Fakta menunjukkan bahwa kegagalan pembangunan disemua
sektor, termasuk diantaranya pembangunan pertanian adalah arah kebijakan dan
strategi pembangunan nasional yang menerapkan sistem satu arah yakni dari atas
ke bawah (top down) dan tanpa melibatkan peran aktif dari
masayarakat/petani setempat. Hal ini
berdampak terhadap pelaksanaan dan pengelolaan pembangunan yang tidak tepat
guna dan tepat usaha sehingga pembangunan menjadi tidak berkeberlanjutan (sustainability).
Guna mengatasi keadaan tersebut
diatas, maka analisis SWOT digunakan untuk menyusun strategi jangka panjang
dalam pengelolaan lahan kering secara berkelanjutan di Kalimantan. Dalam menyusun suatu strategi, analisis SWOT
ini didasarkan pada kemampuan untuk menganalisis 1) kombinasi antara berbagai
peluang (opportunities) dengan kekuatan internal (internal strengths)
untuk mendukung strategi yang agresif, 2) kombinasi antara berbagai ancaman (threats)
dengan kekuatan internal (internal strengths) untuk mendukung strategi
diversifikasi, 3) kombinasi antara berbagai peluang (opportunities)

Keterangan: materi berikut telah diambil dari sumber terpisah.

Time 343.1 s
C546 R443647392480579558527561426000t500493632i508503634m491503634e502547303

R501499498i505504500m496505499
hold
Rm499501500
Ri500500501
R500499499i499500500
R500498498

dengan kelemahan internal (internal weaknesses) untuk mendukung strategi
turn-around, dan 4) kombinasi antara berbagai ancaman (threats) dengan
kelemahan internal (internal weaknesses) untuk mendukung strategi
defensif.
1.2. Tujuan
Tujuan dari penulisan makalah ini
adalah untuk menyusun strategi perencanaan dan pengelolaan lahan kering secara
tepat dan berkelanjutan di Kalimantan.
1.3. Manfaat
Sebagai dasar pertimbangan dalam
memberikan masukan, petunjuk dan pengarahan bagi pengambil keputusan/kebijakan
dan para pengguna lahan, baik investor maupun masyarakat petani dalam
perencanaan dan pengelolaan lahan kering di Kalimantan.

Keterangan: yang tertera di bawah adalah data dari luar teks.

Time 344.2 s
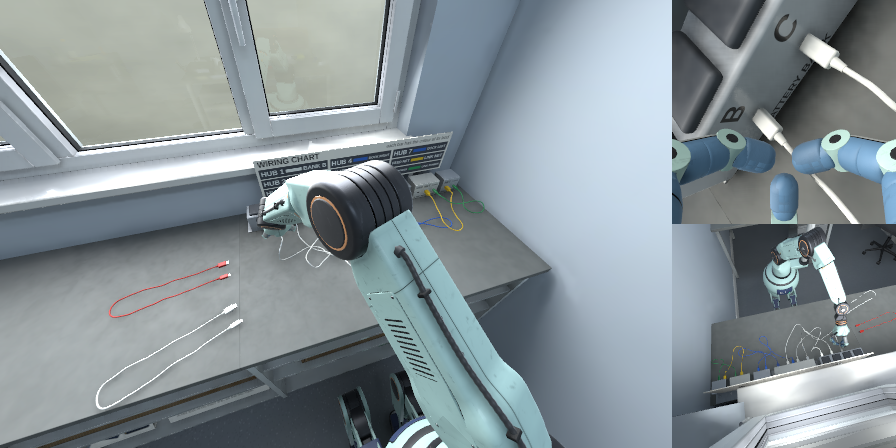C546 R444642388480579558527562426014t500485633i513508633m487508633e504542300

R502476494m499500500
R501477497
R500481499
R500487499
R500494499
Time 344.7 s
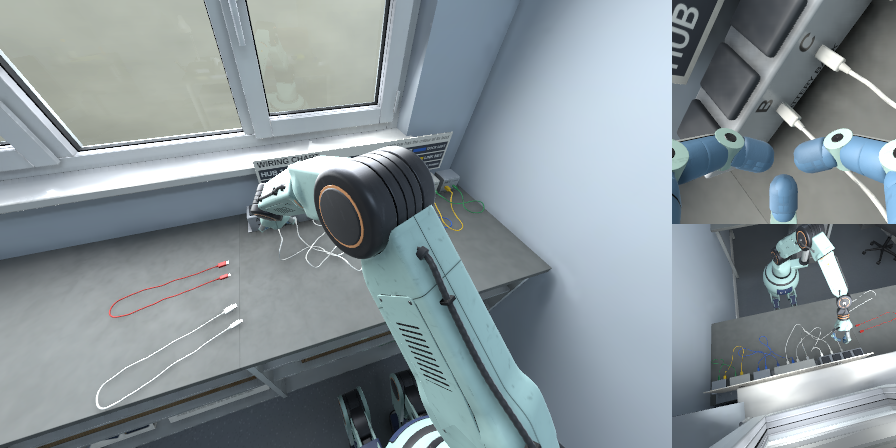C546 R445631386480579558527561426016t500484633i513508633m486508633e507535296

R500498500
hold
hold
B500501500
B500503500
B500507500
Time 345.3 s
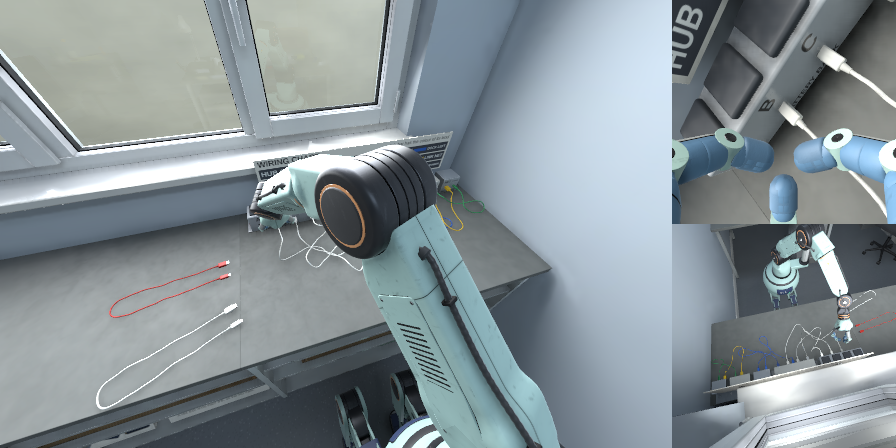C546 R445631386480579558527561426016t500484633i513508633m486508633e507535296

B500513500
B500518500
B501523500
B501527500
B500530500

Pengembangan wilayah pertanian di
lahan kering untuk tanaman pangan (padi gogo, jagung, kedele, kacang tanah dan
lainnya) dan tanaman perkebunan (kelapa sawit, kopi, kakao, karet dan lainnya)
memiliki peluang yang sangat besar.
Lahan kering di Kalimantan memiliki luas sekitar 36,54 juta hektar yang
mempunyai relief dari datar hingga berbukit dan tersebar didaerah dataran
rendah sekitar 29,79 juta hektar dan dataran tinggi sekitar 6,76 juta hektar
(Hidayat et al., 2000; Kurnia et al., 2000). Dari 29,79 juta hektar lahan kering dataran
rendah terdapat sekitar 22,32 juta hektar lahan kering potensial untuk
pengembangan dan sekitar 17,90 juta hektar diantaranya masih tersedia atau
belum dikembangkan. Dan dari sekitar
6,76 juta hektar lahan kering dataran tinggi terdapat 79 ribu hektar lahan
kering potensial untuk pengembangan dan hanya sekitar 67 ribu hektar lahan
potensial yang masih belum dikembangkan.
Kriteria lahan kering potensial disini didasarkan karena lahan tersebut
mempunyai relief dataran – berombak hingga berombak – bergelombang. Mengenai potensi pengembangan lahan kering
dataran rendah dan dataran tinggi di Kalimantan dapat dilihat pada Tabel 1.
Selain potensi atau peluang pengembangan yang cukup besar, ada beberapa kendala yang cukup serius pada lahan kering di Kalimantan yaitu : kendala biofisik lingkungan seperti iklim, keadaan topografi, dan tanah.
Kendala iklim yang sangat berpengaruh disini adalah
curah hujan dan temperatur, dimana rata-rata curah hujan dan temperatur per
tahun di Kalimantan cukup tinggi yakni masing-masing > 2000 mm dan 27oC. Akan tetapi dengan curah hujan dan
intensitasnya yang tinggi tersebut akan berdampak terhadap terjadinya erosi
tanah yang sangat intensif dan pencucian sebagian besar unsur hara dan bahan
organik tanah menjadi tinggi, sedangkan masukan (input) dari luar sangat
sedikit menyebabkan produktivitas tanah (kesuburan tanah) menjadi rendah.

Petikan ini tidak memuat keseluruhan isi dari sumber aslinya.